Why is it a bad idea to take an NSAID for pain at the same time as low dose aspirin for the reduction in the risk of cardiovascular events?
- Aspirin works by acetylating a specific serine on cyclooxygenase, and this leads to irreversible inactivation of the enzyme. Aspirin is especially active in decreasing platelet aggregation.
- Other NSAIDs interact reversibly with cyclooxygenase and block access of aspirin to this serine; therefore, other NSAIDs partially block the antiplatelet activity of aspirin. In addition, other NSAIDs increase the risk of cardiovascular events because they have more of an effect on decreasing prostacyclin and other prostaglandins that decrease the risk of cardiovascular events
How might rofecoxib (Vioxx) increase the risk of MIs and stroke. What is the data with celecoxib (Celebrex)? How about other NSAIDs?
- COX-1 is constitutively expressed while COX-2 is inducible, and initially it was believed that COX-2 was only produced at sites of inflammation.
- However, it turned out that COX-2 is also constitutively expressed in the kidney and vascular endothelia. In the early clinical trial of rofecoxib the comparator drug was naproxen, and the risk of cardiovascular events was a little higher with rofecoxib than naproxen, but it was argued that naproxen is like aspirin and decreased cardiovascular risk.
- It appears that the risk associated with celecoxib is about the same as naproxen, presumably because it is selective for COX2, but not a pure COX2 inhibitor like rofecoxib, and inhibition of COX-1 mitigates some of the negative effects on the cardiovascular system.
Misoprostol is used to prevent NSAID-induced ulcers in patients with risk factors for this adverse reaction. Is it rational to use misoprostol in patients who use NSAID suppositories? What side-effect of misoprostol has led to another use for misoprostol?

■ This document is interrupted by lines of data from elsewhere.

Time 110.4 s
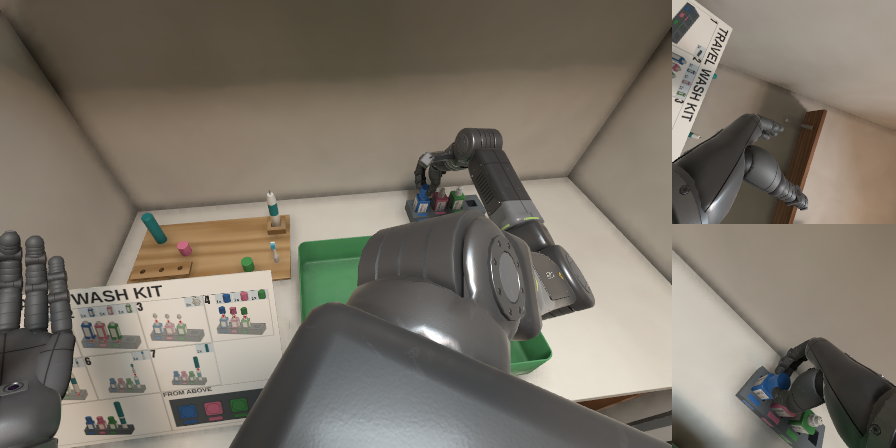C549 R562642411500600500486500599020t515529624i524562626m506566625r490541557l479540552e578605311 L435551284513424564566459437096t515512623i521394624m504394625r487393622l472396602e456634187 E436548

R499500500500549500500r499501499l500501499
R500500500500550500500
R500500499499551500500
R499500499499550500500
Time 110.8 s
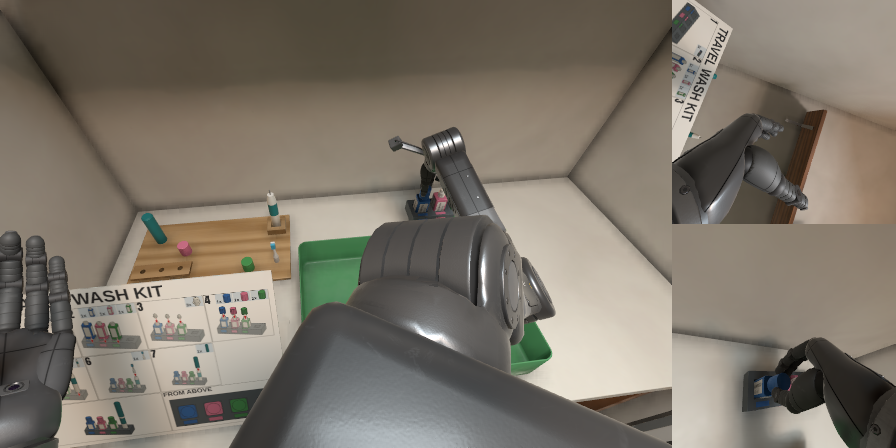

- Much of the exposure to NSAIDs is through the blood rather than direct exposure in the gut. Therefore, even NSAID suppositories can increase the risk of a GI bleed higher up in the intestine, and it could be appropriate to use misoprostol if the patient was at high risk of a GI bleed. Misoprostol is used to induce uterine contractions in combination with other agents to induce an abortion.
What other conditions may respond to leukotriene antagonists?
- Leukotriene inhibitors such as montelukast have been tried for many indications other than asthma in which leukotrienes are believed to be involved. However, in most cases the results have been negative. They may have some efficacy in allergic rhinitis and exercise-induced bronchospasm.
Are all of the effects of prostaglandins proinflammatory?
- No, not all effects of prostaglandins are proinflammatory. The dominant prostaglandin is PGE2. It has multiple physiological effects. A major effect is vasodilatation at the site of inflammation leading to redness and edema. However, in other contexts it can be antiinflammatory with inhibition of T cell activation and proliferation.
- PGE2 can also have inhibitory effects on the innate immune cells, e.g. neutrophils, monocytes, and NK cells. In addition, it promotes the production of antiinflammatory Treg cells. To a large degree the effects depend on concentration and location. The reason that prostaglandins can have different effects in different organs is because there are 4 different PGE2 receptors that mediate different responses, and these receptors are present in different organs. It is more complicated than you might think.
What is latanoprost, and what side-effect may be used cosmetically?
Latanoprost is a PGF2a analog used in eye drops to treat glaucoma, but it was found to cause an increase in eyelash growth, which is considered desirable. It can also cause iris pigmentation.